Before we explore Docker Swarm and Kubernetes we define how we are using Mesos.
It provides the ability to run both containerized and non-containerized services in a distributed manner. Mesos designed with distributed kernels so API programming can be designed directly against the datacenter. In our case, MESOS DCOS configured as master/slave is based on database requests and were managed. On service failure, Mesos master never restart services automatically which increases application downtime.
Challenges with Mesos
The existing infrastructure had frequent service failures that caused unavailability of infra for end-users, data loss, and higher AWS billing.

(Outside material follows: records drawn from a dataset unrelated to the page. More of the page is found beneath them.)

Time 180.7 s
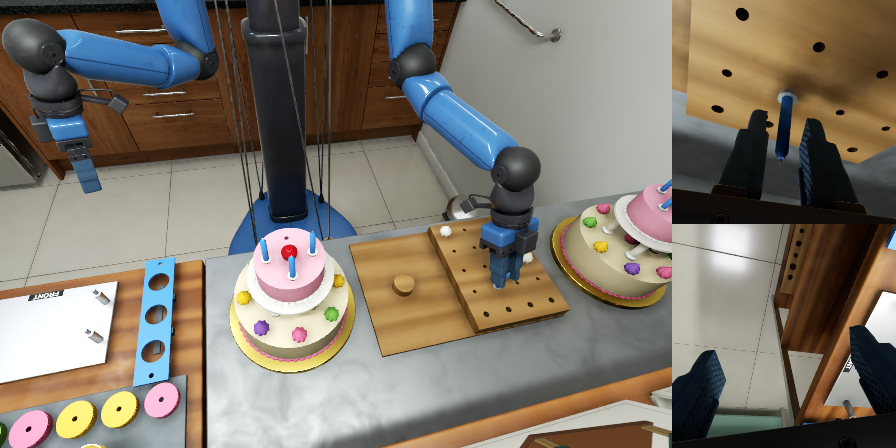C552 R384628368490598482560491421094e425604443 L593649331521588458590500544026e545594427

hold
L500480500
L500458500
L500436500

Existing Infrastructure and Orchestration
- Cloud: AWS
- CI/CD: Jenkins
- Programming Language: Python, JAVA, C, C++, etc.
- Source Code: Github
- Deployment strategy: Automation + Manual
- Infrastructure Monitoring: Automation + Manual (Execution of Validation steps on Regular interval)
Current Strategy and Tools
- EC2 Auto Scaling Groups
- Scaling based on CPU usage
- DCOS Microservices on EC2
- Notification on Slack and Via call/Email
- Other Tools/services: Splunk, Looker, HA Proxy, S3, Graphite, Grafana
- CPU usage fluctuates based on customer and product usage
- Frequent failure of services even after auto scaling
- Frequent Downtime
- Frequent patches
- End Customer concerned about data loss because of Stability and availability
- High AWS Billing due to multiple EC2 Instances
Docker swarm uses the Docker API and networking concept so we can configure and use it easily. Its architecture can manage failure, strongly. In Docker swarm, new nodes can join existing clusters as worker or master. Docker Swarm doesn’t allow for integration of third party logging tools. Easy integration of Docker Swarm on different cloud service providers such as AWS, Azure, and Google Cloud are not available compared to Kubernetes.
Kubernetes is easy to configure and is light in size. In case of service failure, Kubernetes perform autoscaling and keep service available. Kubernetes is versatile and widely used. Major Cloud services provide custom master support for Kubernetes.
As AWS provides a platform for Kubernetes Master, we decided to go with EKS.
The Amazon EKS pricing model asks users to bear additional costs of $0.20/ hour for each EKS cluster. This made us think, but when we compare benefits, it shouldn’t be as bad as it sounds. As a user, we designed and deployed multiple applications with different namespaces and VPC ranges on a single cluster.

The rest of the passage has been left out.